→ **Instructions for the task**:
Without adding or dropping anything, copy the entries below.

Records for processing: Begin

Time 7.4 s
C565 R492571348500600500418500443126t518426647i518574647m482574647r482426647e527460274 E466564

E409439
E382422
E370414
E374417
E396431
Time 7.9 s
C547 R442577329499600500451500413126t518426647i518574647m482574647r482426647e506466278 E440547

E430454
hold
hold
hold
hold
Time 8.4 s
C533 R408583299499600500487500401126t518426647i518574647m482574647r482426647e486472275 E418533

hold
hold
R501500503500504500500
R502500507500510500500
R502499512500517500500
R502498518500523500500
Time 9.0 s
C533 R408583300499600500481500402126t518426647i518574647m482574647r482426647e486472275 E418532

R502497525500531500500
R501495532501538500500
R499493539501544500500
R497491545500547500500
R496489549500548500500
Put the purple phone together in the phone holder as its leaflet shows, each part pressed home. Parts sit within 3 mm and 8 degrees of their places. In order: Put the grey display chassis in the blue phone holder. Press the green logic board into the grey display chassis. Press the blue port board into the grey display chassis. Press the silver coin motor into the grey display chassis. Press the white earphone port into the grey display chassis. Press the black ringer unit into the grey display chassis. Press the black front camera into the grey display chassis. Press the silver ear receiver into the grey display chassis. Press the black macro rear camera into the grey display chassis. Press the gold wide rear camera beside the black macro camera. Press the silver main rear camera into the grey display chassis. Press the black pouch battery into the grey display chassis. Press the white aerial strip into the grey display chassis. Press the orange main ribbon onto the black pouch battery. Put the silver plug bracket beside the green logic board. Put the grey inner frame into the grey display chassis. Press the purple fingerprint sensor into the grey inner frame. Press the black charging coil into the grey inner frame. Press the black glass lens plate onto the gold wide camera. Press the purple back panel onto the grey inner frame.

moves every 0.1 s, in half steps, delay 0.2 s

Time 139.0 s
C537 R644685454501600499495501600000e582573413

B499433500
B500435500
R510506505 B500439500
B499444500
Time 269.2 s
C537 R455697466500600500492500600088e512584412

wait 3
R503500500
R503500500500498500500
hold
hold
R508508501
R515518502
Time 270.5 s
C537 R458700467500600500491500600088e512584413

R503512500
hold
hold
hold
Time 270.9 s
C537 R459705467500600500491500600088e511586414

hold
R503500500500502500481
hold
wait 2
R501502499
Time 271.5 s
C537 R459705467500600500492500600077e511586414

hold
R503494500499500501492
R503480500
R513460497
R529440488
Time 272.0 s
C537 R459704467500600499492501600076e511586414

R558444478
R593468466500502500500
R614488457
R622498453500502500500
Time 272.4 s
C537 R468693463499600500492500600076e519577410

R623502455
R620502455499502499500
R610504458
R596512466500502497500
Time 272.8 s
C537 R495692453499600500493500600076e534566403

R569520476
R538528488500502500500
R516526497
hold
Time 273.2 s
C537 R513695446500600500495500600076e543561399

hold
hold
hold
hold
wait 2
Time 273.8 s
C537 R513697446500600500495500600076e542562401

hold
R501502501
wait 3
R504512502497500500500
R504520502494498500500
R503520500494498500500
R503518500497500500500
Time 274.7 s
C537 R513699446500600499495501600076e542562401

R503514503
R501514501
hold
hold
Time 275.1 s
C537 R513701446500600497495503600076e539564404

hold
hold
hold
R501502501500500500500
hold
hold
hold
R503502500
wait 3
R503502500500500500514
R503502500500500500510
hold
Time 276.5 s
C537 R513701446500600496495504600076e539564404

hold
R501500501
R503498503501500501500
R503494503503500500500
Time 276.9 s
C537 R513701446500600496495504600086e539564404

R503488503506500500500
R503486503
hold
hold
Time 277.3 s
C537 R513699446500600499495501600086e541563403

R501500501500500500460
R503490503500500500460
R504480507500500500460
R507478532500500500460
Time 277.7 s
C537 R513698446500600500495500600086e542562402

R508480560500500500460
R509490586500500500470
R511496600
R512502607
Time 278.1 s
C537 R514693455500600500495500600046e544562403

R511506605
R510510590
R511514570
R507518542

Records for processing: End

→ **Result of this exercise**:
Time 7.4 s
C565 R492571348500600500418500443126t518426647i518574647m482574647r482426647e527460274 E466564

E409439
E382422
E370414
E374417
E396431
Time 7.9 s
C547 R442577329499600500451500413126t518426647i518574647m482574647r482426647e506466278 E440547

E430454
hold
hold
hold
hold
Time 8.4 s
C533 R408583299499600500487500401126t518426647i518574647m482574647r482426647e486472275 E418533

hold
hold
R501500503500504500500
R502500507500510500500
R502499512500517500500
R502498518500523500500
Time 9.0 s
C533 R408583300499600500481500402126t518426647i518574647m482574647r482426647e486472275 E418532

R502497525500531500500
R501495532501538500500
R499493539501544500500
R497491545500547500500
R496489549500548500500
Put the purple phone together in the phone holder as its leaflet shows, each part pressed home. Parts sit within 3 mm and 8 degrees of their places. In order: Put the grey display chassis in the blue phone holder. Press the green logic board into the grey display chassis. Press the blue port board into the grey display chassis. Press the silver coin motor into the grey display chassis. Press the white earphone port into the grey display chassis. Press the black ringer unit into the grey display chassis. Press the black front camera into the grey display chassis. Press the silver ear receiver into the grey display chassis. Press the black macro rear camera into the grey display chassis. Press the gold wide rear camera beside the black macro camera. Press the silver main rear camera into the grey display chassis. Press the black pouch battery into the grey display chassis. Press the white aerial strip into the grey display chassis. Press the orange main ribbon onto the black pouch battery. Put the silver plug bracket beside the green logic board. Put the grey inner frame into the grey display chassis. Press the purple fingerprint sensor into the grey inner frame. Press the black charging coil into the grey inner frame. Press the black glass lens plate onto the gold wide camera. Press the purple back panel onto the grey inner frame.

moves every 0.1 s, in half steps, delay 0.2 s

Time 139.0 s
C537 R644685454501600499495501600000e582573413

B499433500
B500435500
R510506505 B500439500
B499444500
Time 269.2 s
C537 R455697466500600500492500600088e512584412

wait 3
R503500500
R503500500500498500500
hold
hold
R508508501
R515518502
Time 270.5 s
C537 R458700467500600500491500600088e512584413

R503512500
hold
hold
hold
Time 270.9 s
C537 R459705467500600500491500600088e511586414

hold
R503500500500502500481
hold
wait 2
R501502499
Time 271.5 s
C537 R459705467500600500492500600077e511586414

hold
R503494500499500501492
R503480500
R513460497
R529440488
Time 272.0 s
C537 R459704467500600499492501600076e511586414

R558444478
R593468466500502500500
R614488457
R622498453500502500500
Time 272.4 s
C537 R468693463499600500492500600076e519577410

R623502455
R620502455499502499500
R610504458
R596512466500502497500
Time 272.8 s
C537 R495692453499600500493500600076e534566403

R569520476
R538528488500502500500
R516526497
hold
Time 273.2 s
C537 R513695446500600500495500600076e543561399

hold
hold
hold
hold
wait 2
Time 273.8 s
C537 R513697446500600500495500600076e542562401

hold
R501502501
wait 3
R504512502497500500500
R504520502494498500500
R503520500494498500500
R503518500497500500500
Time 274.7 s
C537 R513699446500600499495501600076e542562401

R503514503
R501514501
hold
hold
Time 275.1 s
C537 R513701446500600497495503600076e539564404

hold
hold
hold
R501502501500500500500
hold
hold
hold
R503502500
wait 3
R503502500500500500514
R503502500500500500510
hold
Time 276.5 s
C537 R513701446500600496495504600076e539564404

hold
R501500501
R503498503501500501500
R503494503503500500500
Time 276.9 s
C537 R513701446500600496495504600086e539564404

R503488503506500500500
R503486503
hold
hold
Time 277.3 s
C537 R513699446500600499495501600086e541563403

R501500501500500500460
R503490503500500500460
R504480507500500500460
R507478532500500500460
Time 277.7 s
C537 R513698446500600500495500600086e542562402

R508480560500500500460
R509490586500500500470
R511496600
R512502607
Time 278.1 s
C537 R514693455500600500495500600046e544562403

R511506605
R510510590
R511514570
R507518542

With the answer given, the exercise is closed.